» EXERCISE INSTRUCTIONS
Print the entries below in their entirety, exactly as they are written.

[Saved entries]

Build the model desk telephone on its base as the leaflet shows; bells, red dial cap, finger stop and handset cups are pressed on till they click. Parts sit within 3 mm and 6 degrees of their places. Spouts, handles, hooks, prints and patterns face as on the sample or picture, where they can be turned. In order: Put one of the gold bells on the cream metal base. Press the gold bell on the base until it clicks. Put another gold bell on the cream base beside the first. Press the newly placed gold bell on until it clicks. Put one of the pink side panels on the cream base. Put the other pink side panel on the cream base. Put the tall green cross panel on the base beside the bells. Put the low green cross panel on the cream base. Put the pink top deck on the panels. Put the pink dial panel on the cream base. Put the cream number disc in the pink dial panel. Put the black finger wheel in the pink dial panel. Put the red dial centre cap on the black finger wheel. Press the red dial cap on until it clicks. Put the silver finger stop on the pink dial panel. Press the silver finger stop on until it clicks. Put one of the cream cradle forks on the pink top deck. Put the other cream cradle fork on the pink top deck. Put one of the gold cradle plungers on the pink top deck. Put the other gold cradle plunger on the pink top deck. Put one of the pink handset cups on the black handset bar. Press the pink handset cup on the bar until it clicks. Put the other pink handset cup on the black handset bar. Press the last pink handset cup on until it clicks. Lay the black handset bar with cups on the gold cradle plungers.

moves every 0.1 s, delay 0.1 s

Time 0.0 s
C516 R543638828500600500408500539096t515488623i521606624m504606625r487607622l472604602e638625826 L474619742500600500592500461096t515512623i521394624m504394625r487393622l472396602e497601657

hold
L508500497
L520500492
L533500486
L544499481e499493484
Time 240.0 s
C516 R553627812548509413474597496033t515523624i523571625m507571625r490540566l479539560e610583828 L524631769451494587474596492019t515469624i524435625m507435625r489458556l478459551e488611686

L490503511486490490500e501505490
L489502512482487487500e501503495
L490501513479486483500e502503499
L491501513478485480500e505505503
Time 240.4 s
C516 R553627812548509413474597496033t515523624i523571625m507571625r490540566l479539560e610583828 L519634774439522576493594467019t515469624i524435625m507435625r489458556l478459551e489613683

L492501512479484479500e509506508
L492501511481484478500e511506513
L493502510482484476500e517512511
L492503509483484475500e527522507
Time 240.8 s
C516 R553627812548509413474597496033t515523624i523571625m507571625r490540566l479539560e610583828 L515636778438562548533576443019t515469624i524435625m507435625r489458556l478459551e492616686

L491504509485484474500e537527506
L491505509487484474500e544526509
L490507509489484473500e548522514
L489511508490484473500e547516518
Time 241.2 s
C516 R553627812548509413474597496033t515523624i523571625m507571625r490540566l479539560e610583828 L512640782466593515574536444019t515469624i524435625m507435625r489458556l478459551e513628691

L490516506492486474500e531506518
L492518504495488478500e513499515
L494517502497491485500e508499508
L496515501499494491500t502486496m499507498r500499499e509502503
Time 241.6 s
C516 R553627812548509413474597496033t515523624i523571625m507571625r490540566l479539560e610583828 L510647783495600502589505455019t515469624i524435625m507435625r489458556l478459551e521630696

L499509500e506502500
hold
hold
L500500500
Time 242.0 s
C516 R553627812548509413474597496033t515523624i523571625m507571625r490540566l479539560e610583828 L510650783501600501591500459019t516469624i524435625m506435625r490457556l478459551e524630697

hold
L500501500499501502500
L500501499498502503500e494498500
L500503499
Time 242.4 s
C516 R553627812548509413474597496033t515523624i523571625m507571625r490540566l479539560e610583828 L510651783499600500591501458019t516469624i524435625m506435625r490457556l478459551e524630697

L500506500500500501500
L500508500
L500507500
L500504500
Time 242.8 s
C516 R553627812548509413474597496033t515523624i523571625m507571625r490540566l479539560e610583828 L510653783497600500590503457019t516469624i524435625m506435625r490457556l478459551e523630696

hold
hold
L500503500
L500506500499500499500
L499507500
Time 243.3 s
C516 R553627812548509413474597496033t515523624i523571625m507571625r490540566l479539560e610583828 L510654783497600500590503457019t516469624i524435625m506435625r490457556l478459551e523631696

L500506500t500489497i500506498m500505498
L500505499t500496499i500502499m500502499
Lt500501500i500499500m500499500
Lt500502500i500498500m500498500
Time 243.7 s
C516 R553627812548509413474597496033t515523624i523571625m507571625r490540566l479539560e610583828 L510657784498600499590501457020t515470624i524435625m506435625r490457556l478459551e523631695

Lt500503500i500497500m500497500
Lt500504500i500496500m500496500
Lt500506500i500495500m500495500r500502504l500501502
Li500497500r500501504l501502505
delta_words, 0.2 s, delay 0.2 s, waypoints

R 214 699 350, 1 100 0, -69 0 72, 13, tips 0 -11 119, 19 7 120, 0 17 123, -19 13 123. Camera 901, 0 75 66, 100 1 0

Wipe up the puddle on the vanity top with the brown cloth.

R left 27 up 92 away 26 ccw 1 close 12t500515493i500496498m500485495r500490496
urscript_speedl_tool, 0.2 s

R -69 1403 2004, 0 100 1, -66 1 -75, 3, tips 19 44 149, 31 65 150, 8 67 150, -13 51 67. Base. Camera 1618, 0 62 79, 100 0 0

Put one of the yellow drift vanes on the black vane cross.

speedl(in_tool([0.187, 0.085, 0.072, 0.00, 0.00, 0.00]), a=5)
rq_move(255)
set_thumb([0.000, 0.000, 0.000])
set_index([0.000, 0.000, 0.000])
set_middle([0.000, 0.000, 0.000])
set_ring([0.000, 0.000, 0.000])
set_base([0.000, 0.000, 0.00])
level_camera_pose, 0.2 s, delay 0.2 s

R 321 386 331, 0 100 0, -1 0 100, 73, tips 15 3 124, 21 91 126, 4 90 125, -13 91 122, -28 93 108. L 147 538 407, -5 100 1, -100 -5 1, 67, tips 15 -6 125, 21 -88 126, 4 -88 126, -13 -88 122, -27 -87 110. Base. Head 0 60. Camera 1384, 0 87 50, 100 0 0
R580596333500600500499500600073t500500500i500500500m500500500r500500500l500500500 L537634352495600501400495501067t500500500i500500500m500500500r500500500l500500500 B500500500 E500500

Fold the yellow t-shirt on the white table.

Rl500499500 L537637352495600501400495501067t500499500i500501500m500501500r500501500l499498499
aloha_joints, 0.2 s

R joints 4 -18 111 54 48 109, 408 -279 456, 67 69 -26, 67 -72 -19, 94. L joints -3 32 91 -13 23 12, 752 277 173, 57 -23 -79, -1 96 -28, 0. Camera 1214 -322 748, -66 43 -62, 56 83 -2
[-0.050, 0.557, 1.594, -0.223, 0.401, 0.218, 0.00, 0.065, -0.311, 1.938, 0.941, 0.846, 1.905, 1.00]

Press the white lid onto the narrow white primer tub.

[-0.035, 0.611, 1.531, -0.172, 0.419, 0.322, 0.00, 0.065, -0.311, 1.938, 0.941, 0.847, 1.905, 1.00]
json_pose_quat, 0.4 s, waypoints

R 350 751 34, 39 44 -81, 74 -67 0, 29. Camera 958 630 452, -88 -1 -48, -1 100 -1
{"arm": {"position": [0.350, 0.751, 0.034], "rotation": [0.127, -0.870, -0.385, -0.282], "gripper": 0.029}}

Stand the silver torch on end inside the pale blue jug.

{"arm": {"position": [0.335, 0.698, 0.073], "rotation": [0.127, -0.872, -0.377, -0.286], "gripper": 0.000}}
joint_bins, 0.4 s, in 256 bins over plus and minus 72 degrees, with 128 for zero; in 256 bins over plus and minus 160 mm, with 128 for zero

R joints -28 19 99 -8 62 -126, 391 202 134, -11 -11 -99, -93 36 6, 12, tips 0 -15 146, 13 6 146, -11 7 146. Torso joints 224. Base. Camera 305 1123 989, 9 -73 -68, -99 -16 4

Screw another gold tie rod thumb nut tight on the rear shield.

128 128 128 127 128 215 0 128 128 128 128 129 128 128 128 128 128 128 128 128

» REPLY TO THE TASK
Build the model desk telephone on its base as the leaflet shows; bells, red dial cap, finger stop and handset cups are pressed on till they click. Parts sit within 3 mm and 6 degrees of their places. Spouts, handles, hooks, prints and patterns face as on the sample or picture, where they can be turned. In order: Put one of the gold bells on the cream metal base. Press the gold bell on the base until it clicks. Put another gold bell on the cream base beside the first. Press the newly placed gold bell on until it clicks. Put one of the pink side panels on the cream base. Put the other pink side panel on the cream base. Put the tall green cross panel on the base beside the bells. Put the low green cross panel on the cream base. Put the pink top deck on the panels. Put the pink dial panel on the cream base. Put the cream number disc in the pink dial panel. Put the black finger wheel in the pink dial panel. Put the red dial centre cap on the black finger wheel. Press the red dial cap on until it clicks. Put the silver finger stop on the pink dial panel. Press the silver finger stop on until it clicks. Put one of the cream cradle forks on the pink top deck. Put the other cream cradle fork on the pink top deck. Put one of the gold cradle plungers on the pink top deck. Put the other gold cradle plunger on the pink top deck. Put one of the pink handset cups on the black handset bar. Press the pink handset cup on the bar until it clicks. Put the other pink handset cup on the black handset bar. Press the last pink handset cup on until it clicks. Lay the black handset bar with cups on the gold cradle plungers.

moves every 0.1 s, delay 0.1 s

Time 0.0 s
C516 R543638828500600500408500539096t515488623i521606624m504606625r487607622l472604602e638625826 L474619742500600500592500461096t515512623i521394624m504394625r487393622l472396602e497601657

hold
L508500497
L520500492
L533500486
L544499481e499493484
Time 240.0 s
C516 R553627812548509413474597496033t515523624i523571625m507571625r490540566l479539560e610583828 L524631769451494587474596492019t515469624i524435625m507435625r489458556l478459551e488611686

L490503511486490490500e501505490
L489502512482487487500e501503495
L490501513479486483500e502503499
L491501513478485480500e505505503
Time 240.4 s
C516 R553627812548509413474597496033t515523624i523571625m507571625r490540566l479539560e610583828 L519634774439522576493594467019t515469624i524435625m507435625r489458556l478459551e489613683

L492501512479484479500e509506508
L492501511481484478500e511506513
L493502510482484476500e517512511
L492503509483484475500e527522507
Time 240.8 s
C516 R553627812548509413474597496033t515523624i523571625m507571625r490540566l479539560e610583828 L515636778438562548533576443019t515469624i524435625m507435625r489458556l478459551e492616686

L491504509485484474500e537527506
L491505509487484474500e544526509
L490507509489484473500e548522514
L489511508490484473500e547516518
Time 241.2 s
C516 R553627812548509413474597496033t515523624i523571625m507571625r490540566l479539560e610583828 L512640782466593515574536444019t515469624i524435625m507435625r489458556l478459551e513628691

L490516506492486474500e531506518
L492518504495488478500e513499515
L494517502497491485500e508499508
L496515501499494491500t502486496m499507498r500499499e509502503
Time 241.6 s
C516 R553627812548509413474597496033t515523624i523571625m507571625r490540566l479539560e610583828 L510647783495600502589505455019t515469624i524435625m507435625r489458556l478459551e521630696

L499509500e506502500
hold
hold
L500500500
Time 242.0 s
C516 R553627812548509413474597496033t515523624i523571625m507571625r490540566l479539560e610583828 L510650783501600501591500459019t516469624i524435625m506435625r490457556l478459551e524630697

hold
L500501500499501502500
L500501499498502503500e494498500
L500503499
Time 242.4 s
C516 R553627812548509413474597496033t515523624i523571625m507571625r490540566l479539560e610583828 L510651783499600500591501458019t516469624i524435625m506435625r490457556l478459551e524630697

L500506500500500501500
L500508500
L500507500
L500504500
Time 242.8 s
C516 R553627812548509413474597496033t515523624i523571625m507571625r490540566l479539560e610583828 L510653783497600500590503457019t516469624i524435625m506435625r490457556l478459551e523630696

hold
hold
L500503500
L500506500499500499500
L499507500
Time 243.3 s
C516 R553627812548509413474597496033t515523624i523571625m507571625r490540566l479539560e610583828 L510654783497600500590503457019t516469624i524435625m506435625r490457556l478459551e523631696

L500506500t500489497i500506498m500505498
L500505499t500496499i500502499m500502499
Lt500501500i500499500m500499500
Lt500502500i500498500m500498500
Time 243.7 s
C516 R553627812548509413474597496033t515523624i523571625m507571625r490540566l479539560e610583828 L510657784498600499590501457020t515470624i524435625m506435625r490457556l478459551e523631695

Lt500503500i500497500m500497500
Lt500504500i500496500m500496500
Lt500506500i500495500m500495500r500502504l500501502
Li500497500r500501504l501502505
delta_words, 0.2 s, delay 0.2 s, waypoints

R 214 699 350, 1 100 0, -69 0 72, 13, tips 0 -11 119, 19 7 120, 0 17 123, -19 13 123. Camera 901, 0 75 66, 100 1 0

Wipe up the puddle on the vanity top with the brown cloth.

R left 27 up 92 away 26 ccw 1 close 12t500515493i500496498m500485495r500490496
urscript_speedl_tool, 0.2 s

R -69 1403 2004, 0 100 1, -66 1 -75, 3, tips 19 44 149, 31 65 150, 8 67 150, -13 51 67. Base. Camera 1618, 0 62 79, 100 0 0

Put one of the yellow drift vanes on the black vane cross.

speedl(in_tool([0.187, 0.085, 0.072, 0.00, 0.00, 0.00]), a=5)
rq_move(255)
set_thumb([0.000, 0.000, 0.000])
set_index([0.000, 0.000, 0.000])
set_middle([0.000, 0.000, 0.000])
set_ring([0.000, 0.000, 0.000])
set_base([0.000, 0.000, 0.00])
level_camera_pose, 0.2 s, delay 0.2 s

R 321 386 331, 0 100 0, -1 0 100, 73, tips 15 3 124, 21 91 126, 4 90 125, -13 91 122, -28 93 108. L 147 538 407, -5 100 1, -100 -5 1, 67, tips 15 -6 125, 21 -88 126, 4 -88 126, -13 -88 122, -27 -87 110. Base. Head 0 60. Camera 1384, 0 87 50, 100 0 0
R580596333500600500499500600073t500500500i500500500m500500500r500500500l500500500 L537634352495600501400495501067t500500500i500500500m500500500r500500500l500500500 B500500500 E500500

Fold the yellow t-shirt on the white table.

Rl500499500 L537637352495600501400495501067t500499500i500501500m500501500r500501500l499498499
aloha_joints, 0.2 s

R joints 4 -18 111 54 48 109, 408 -279 456, 67 69 -26, 67 -72 -19, 94. L joints -3 32 91 -13 23 12, 752 277 173, 57 -23 -79, -1 96 -28, 0. Camera 1214 -322 748, -66 43 -62, 56 83 -2
[-0.050, 0.557, 1.594, -0.223, 0.401, 0.218, 0.00, 0.065, -0.311, 1.938, 0.941, 0.846, 1.905, 1.00]

Press the white lid onto the narrow white primer tub.

[-0.035, 0.611, 1.531, -0.172, 0.419, 0.322, 0.00, 0.065, -0.311, 1.938, 0.941, 0.847, 1.905, 1.00]
json_pose_quat, 0.4 s, waypoints

R 350 751 34, 39 44 -81, 74 -67 0, 29. Camera 958 630 452, -88 -1 -48, -1 100 -1
{"arm": {"position": [0.350, 0.751, 0.034], "rotation": [0.127, -0.870, -0.385, -0.282], "gripper": 0.029}}

Stand the silver torch on end inside the pale blue jug.

{"arm": {"position": [0.335, 0.698, 0.073], "rotation": [0.127, -0.872, -0.377, -0.286], "gripper": 0.000}}
joint_bins, 0.4 s, in 256 bins over plus and minus 72 degrees, with 128 for zero; in 256 bins over plus and minus 160 mm, with 128 for zero

R joints -28 19 99 -8 62 -126, 391 202 134, -11 -11 -99, -93 36 6, 12, tips 0 -15 146, 13 6 146, -11 7 146. Torso joints 224. Base. Camera 305 1123 989, 9 -73 -68, -99 -16 4

Screw another gold tie rod thumb nut tight on the rear shield.

128 128 128 127 128 215 0 128 128 128 128 129 128 128 128 128 128 128 128 128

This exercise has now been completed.